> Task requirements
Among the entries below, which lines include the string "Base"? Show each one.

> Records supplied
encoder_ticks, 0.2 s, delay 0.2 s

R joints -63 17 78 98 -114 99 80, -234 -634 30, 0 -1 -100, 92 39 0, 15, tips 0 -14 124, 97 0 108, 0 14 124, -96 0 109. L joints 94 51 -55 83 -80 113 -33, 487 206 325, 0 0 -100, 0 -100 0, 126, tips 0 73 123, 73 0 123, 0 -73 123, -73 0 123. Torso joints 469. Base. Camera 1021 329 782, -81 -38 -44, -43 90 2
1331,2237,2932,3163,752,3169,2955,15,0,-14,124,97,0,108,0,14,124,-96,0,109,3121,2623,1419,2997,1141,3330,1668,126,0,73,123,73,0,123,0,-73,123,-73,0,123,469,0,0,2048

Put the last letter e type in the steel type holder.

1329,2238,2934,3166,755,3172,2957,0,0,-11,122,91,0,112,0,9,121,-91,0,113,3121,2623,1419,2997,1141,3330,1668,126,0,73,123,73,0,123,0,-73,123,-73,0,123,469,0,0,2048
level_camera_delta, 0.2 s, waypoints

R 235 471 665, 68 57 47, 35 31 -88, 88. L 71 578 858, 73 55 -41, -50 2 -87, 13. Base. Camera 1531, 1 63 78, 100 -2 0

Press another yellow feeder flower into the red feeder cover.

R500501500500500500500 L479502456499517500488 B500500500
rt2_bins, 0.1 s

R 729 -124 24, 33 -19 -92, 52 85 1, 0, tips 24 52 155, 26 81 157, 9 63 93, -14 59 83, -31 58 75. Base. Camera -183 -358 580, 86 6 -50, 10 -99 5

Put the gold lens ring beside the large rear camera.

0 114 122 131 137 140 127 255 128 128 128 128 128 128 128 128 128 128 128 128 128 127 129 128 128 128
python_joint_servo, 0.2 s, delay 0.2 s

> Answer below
R joints -63 17 78 98 -114 99 80, -234 -634 30, 0 -1 -100, 92 39 0, 15, tips 0 -14 124, 97 0 108, 0 14 124, -96 0 109. L joints 94 51 -55 83 -80 113 -33, 487 206 325, 0 0 -100, 0 -100 0, 126, tips 0 73 123, 73 0 123, 0 -73 123, -73 0 123. Torso joints 469. Base. Camera 1021 329 782, -81 -38 -44, -43 90 2
R 235 471 665, 68 57 47, 35 31 -88, 88. L 71 578 858, 73 55 -41, -50 2 -87, 13. Base. Camera 1531, 1 63 78, 100 -2 0
R 729 -124 24, 33 -19 -92, 52 85 1, 0, tips 24 52 155, 26 81 157, 9 63 93, -14 59 83, -31 58 75. Base. Camera -183 -358 580, 86 6 -50, 10 -99 5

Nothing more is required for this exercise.